Se ao passarmos por todos os argumentos trazidos pelos camaradas conseguimos perceber que eles não se sustentam, ao menos a partir de uma visão política que esteja alinhada aos verdadeiros objetivos do nosso Partido, o que sobra da tribuna dos camaradas? O que está por trás dessa tribuna, ao meu ver, é somente mais uma dimensão do pecebismo: o do fantasma da “gloriosa” história do Partidão enquanto uma muleta para todos os erros do nosso presente. Algo que atravessa todo o texto:

Não queremos manter o “selo” de autenticidade, mas continuar a trajetória centenária, que, entre erros e acertos, nos trouxe até aqui. Assumir um novo nome significa iniciar do zero uma construção e esquecer a influência dos comunistas na história brasileira, contra os regimes ditatoriais burgueses, pela criação da Petrobrás, em defesa da liberdade religiosa, e inúmeras greves e mobilizações populares que nos inserimos desde 1922. Essa herança não é algo menor, mas um acúmulo histórico consolidado que direciona a nossa atuação no presente.

Porém é em sua conclusão que conseguimos perceber de forma mais clara essa dimensão tão afetivamente violenta do pecebismo:

Camaradas, nós somos o Partido que foi fundado em 1922, o Partido que liderou o levante comunista de 1935, o Partido que mesmo perseguido ferozmente durante a ditadura do Estado Novo elegeu diversos parlamentares em diferentes níveis nas eleições que se seguiram na nova república, o Partido que contribuiu ativamente, através de seus quadros históricos, na produção cultural brasileira.

Mas também somos capazes de perceber que o Partido que também errou, e aderiu à direcionamentos equivocados que culminaram em cisões na década de 1960, que apesar de ter conseguido ser uma das lideranças políticas nas greves gerais que ocorreram no final da década de 1970, chegou à década de 1980 condenado, perdendo seu líder histórico e diversos militantes, cedeu ao eurocomunismo, tornando mais fácil o golpe de 1992. Mas nem esse golpe pôde destruir esse Partido, que logo renasceu das cinzas para se tornar o primeiro partido do Brasil a compreender que o caráter da revolução nesse país é etapista, mas socialista. 

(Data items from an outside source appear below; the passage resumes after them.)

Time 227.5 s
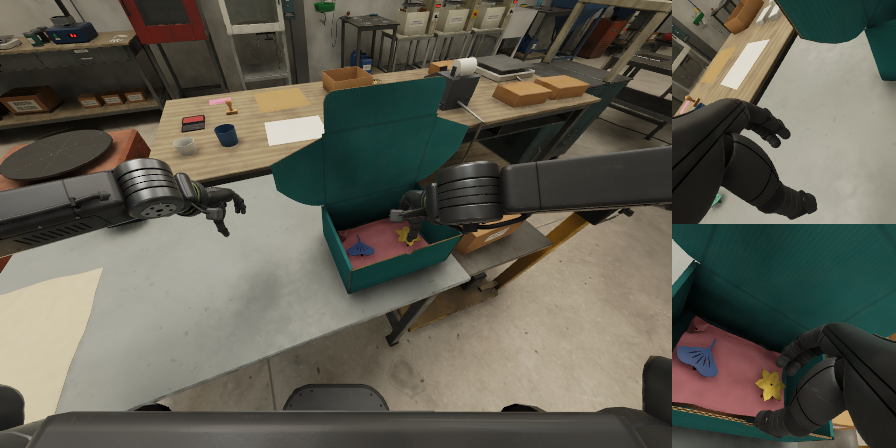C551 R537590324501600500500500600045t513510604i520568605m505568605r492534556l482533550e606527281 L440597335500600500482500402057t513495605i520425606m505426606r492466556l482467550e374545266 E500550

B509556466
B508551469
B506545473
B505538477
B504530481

O que parece que os camaradas querem é poderem afirmar “sim nós somos um partido pequeno, que está conduzindo trabalhos a um nível tristemente artesanal, que está extremamente distante da classe trabalhadora e que no momento não representa nenhum peso na correlação de forças da luta de classe brasileira, mas, somos o partido de Luiz Carlos Prestes, o partido mais antigo do Brasil, o partido que organizou guerrilhas no nordeste, que ‘grandiosamente’ sublevou 4 quartéis em 1935”. Em outras palavras, querem, em meio a todo esse desespero, apegar-se a algo para poderem falar: Sim, nós somos irrelevantes na política brasileira, mas somos o Partidão!!!. 

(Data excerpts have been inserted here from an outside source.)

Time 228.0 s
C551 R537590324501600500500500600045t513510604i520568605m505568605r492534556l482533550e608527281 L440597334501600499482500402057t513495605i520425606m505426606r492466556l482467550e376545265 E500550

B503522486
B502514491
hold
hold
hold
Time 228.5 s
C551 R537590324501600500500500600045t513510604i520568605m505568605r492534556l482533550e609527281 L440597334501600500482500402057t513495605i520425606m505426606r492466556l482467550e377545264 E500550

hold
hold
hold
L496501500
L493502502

Esse pensamento é extremamente danoso para a nossa organização, pois é a mesma exaltação da história e dos supostos feitos do partido (completamente atravessados de contradições e de ausências de autocríticas sinceras e qualificadas como a Insurreição de 1935) que serviram de “muleta” para amparar nossa frustrações, atenuar nossos equívocos e nossa insignificância e, consequentemente, frear ou eufemizar os processos de autocrítica e de profissionalização dos nossos trabalhos. 

Os camaradas afirmam ter medo de perder o nome do PCB, pois, segundo eles, isso nos tornará pequenos. Porém, um partido só pode ter a força e o tamanho que os seus próprios militantes e seu trabalho político dão a ele. Precisamos ter a coragem de admitir que somos, sim, pequenos e o que nos tornará grandes não será a muleta da história gloriosa do Partidão ou uma sigla, mas sim o nosso trabalho político.

Por isso, defendo que Partido Comunista dos Trabalhadores Brasileiros (PCTB) é não somente o nome mais “cientificamente correto”, como também o mais politicamente correto, aquele que dialoga melhor com o nosso programa político e com o momento que o movimento comunista e a nossa organização está passando.